The problem is that the Brazilian Copyright Law does not have specific rules toward Internet companies. Thus, in view of the absence of written laws, the court precedents stating that applications providers are to be held accountable for third parties content that violates copyrights as soon as they are notified by the aggrieved party are still applicable.
How these changes affect online infringement of IP rights?
Preserving Internet connection logs and application access logs of Internet users is of fundamental importance for the identification of infringers of intellectual property rights and the adoption of appropriate legal remedies.
Through those records, it is possible to seek, for instance, the identification of the infringer who uses the Internet to commit crimes of unfair competition, as defined by the Brazilian Industrial Property Law (Federal Law No. 9,279/96): anonymously posting at a blog defamatory information about a certain company, or anonymously disclosing company’s data protected as trade secrets.
Even more common is the online infringement of registered trademarks or copyrights, as counterfeit products being sold at e-commerce websites, or the unauthorized reproduction or publication of intellectual or artistic creations.

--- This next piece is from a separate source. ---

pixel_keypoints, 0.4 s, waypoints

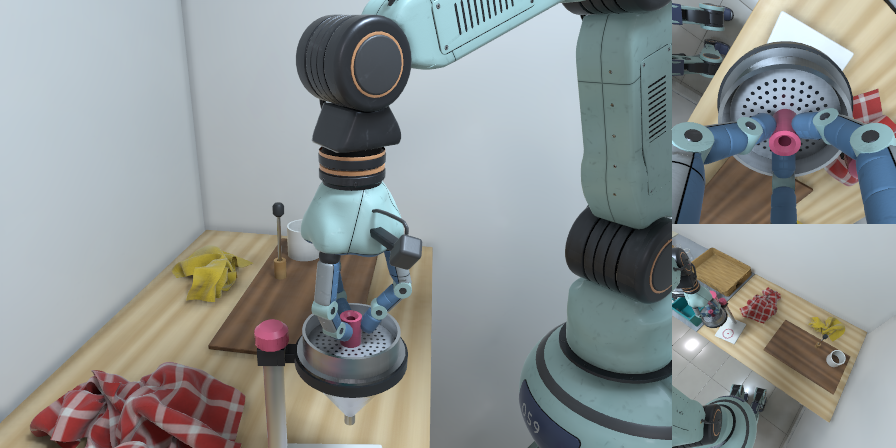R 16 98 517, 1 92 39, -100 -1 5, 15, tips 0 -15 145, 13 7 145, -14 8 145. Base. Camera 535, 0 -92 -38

Before the new Marco Civil, Internet companies would quite often provide brand owners and copyright holders’ lawyers and representatives with the identity of those users involved with illicit practices. Although aims at guaranteeing the intimacy and privacy of Internet users, the Marco Civil, when establishing the judicial control of user data retained by Internet companies, also imposes a new obstacle to IP rights holders, who now will have to take each online infringement case to court in order to disclose the infringer’s identity.
Regarding the liability of application providers for third parties content, the new Marco Civil now requires the aggrieved party to support the burden of filing court actions in order to have infringing materials removed. For example, it is usual for counterfeiters to post nearly identical offers at e-commerce sites announcing products that imitate or reproduce registered trademarks. Up to these days, it would be enough for the trademark owner to inform to the website the URL addresses of those offers in order to have them removed. However, with the new rules of the Marco Civil, the trademark owner may now have to file court actions aiming at the removal of each of those infringing offers, as the sole non-judicial notification of the e-commerce site is no longer enough to hold the website responsible for the infringing content it hosts.
Furthermore, the law establishes that the court order has to identify precisely the illicit content to be removed. This can be very challenging in some situations, as when search websites return hundreds of results announcing products identified by a counterfeit trademark. It is clear that the individual identification of each one of those results is virtually impossible.
To conclude, it is to say that the need to resort to court will depend on the right violated by the illicit content. If the material published by an Internet user infringes copyrights, the application provider can still be held responsible, in ways that the Internet companies are likely to remove the material when notified to do so. In this situation, taking the case to court will not be necessary. On the other hand, if the illicit content infringes other intellectual property rights, the application providers can only be compelled to remove it through court orders, and therefore filing court actions will probably be the most usual remedy to put an end to ongoing infringements.